The women later said that the soldiers broke down the door, did not speak or produce a warrant, and began searching: “The police told me that I had to enter the car immediately. I told them that I could not leave the children alone in the house. They forcibly pushed me into the police car, and took the children from their beds.”

The other article, which appeared a few weeks earlier, told of Dr. David Matar, a resident of Efrat. He’d been called for reserve duty, as he’d been many times in the past fifteen years, but this time he would not be showing up.

“I’m willing to stand trial, and I can no longer serve in the IDF due to the government policy of disengagement,” he said. “The word ‘disengagement’ is simply a euphemism for the forced expulsion of some 8,000 Jews from their homes in Gush Katif and northern Shomron. The army has received an order to declare war on a group of innocent and loyal citizens, to define them as a target and an enemy, and to break into their homes in order to expel men, women and children.
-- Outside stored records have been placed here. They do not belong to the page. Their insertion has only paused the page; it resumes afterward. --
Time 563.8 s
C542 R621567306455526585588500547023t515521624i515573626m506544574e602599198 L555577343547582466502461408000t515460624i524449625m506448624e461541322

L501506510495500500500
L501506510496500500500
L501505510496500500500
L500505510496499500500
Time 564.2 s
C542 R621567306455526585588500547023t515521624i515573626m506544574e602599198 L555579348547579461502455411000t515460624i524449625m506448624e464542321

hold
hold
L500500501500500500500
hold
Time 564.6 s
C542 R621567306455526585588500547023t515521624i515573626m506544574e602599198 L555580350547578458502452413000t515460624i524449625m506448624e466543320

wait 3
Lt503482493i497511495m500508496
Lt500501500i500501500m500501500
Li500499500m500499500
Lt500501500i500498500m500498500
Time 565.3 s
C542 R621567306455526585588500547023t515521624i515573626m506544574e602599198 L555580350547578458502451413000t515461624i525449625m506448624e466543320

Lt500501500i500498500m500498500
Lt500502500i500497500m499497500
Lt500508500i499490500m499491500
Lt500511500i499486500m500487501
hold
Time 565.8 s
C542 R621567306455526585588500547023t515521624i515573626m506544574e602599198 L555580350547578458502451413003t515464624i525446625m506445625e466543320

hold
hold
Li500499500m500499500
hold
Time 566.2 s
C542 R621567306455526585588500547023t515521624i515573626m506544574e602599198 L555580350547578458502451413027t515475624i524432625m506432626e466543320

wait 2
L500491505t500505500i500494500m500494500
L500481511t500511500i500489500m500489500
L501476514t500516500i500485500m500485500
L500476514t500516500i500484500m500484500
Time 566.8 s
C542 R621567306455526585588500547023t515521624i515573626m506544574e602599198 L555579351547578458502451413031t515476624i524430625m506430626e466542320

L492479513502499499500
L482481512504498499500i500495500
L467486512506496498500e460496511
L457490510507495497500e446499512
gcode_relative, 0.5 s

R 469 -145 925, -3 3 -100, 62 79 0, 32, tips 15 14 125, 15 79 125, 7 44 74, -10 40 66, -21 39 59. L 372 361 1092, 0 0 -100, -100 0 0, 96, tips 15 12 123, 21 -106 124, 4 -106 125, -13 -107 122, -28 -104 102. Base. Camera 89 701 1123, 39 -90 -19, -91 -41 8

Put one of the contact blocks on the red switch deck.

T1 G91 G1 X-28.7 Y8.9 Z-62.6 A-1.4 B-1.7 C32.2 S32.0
“This is combat in every sense, with planned violence by the security forces against Jewish citizens. It will easily deteriorate into catastrophes such as occurred in the Altalena. These are blatantly illegal orders, and it is forbidden to carry them out. The Israel Defense Force is designed to protect the People of Israel and the Land of Israel, and to fight the Arab enemy – and not our Jewish brothers.”

Dr. Matar also explained that, as a religious man, he could not accept orders that would force him to choose between his fundamental religious beliefs regarding the Torah commandments to settle the Land of Israel and his loyalty to the state and the army.

How are religious Zionists supposed to react to these new stories? What conclusions should we reach? The people mentioned in the above stories undoubtedly would call themselves religious Zionists. But when you accuse your government of abuse and refuse to serve in its armed forces, how can you at the same time look at that same government with pride and refer to it as the beginning of the final redemption?

What happens if your officer in the army tells you to expel Jews from their homes? Answers Rav Shapira, the former chief rabbi of Israel and elder statesman and rav of religious Zionism today: “Soldiers and policemen should even now inform their commanders that just as they would not follow orders to violate the Sabbath or to eat non-kosher food, so they will refuse to uproot Jews from their homes. This is against Jewish law and one is prohibited from listening.”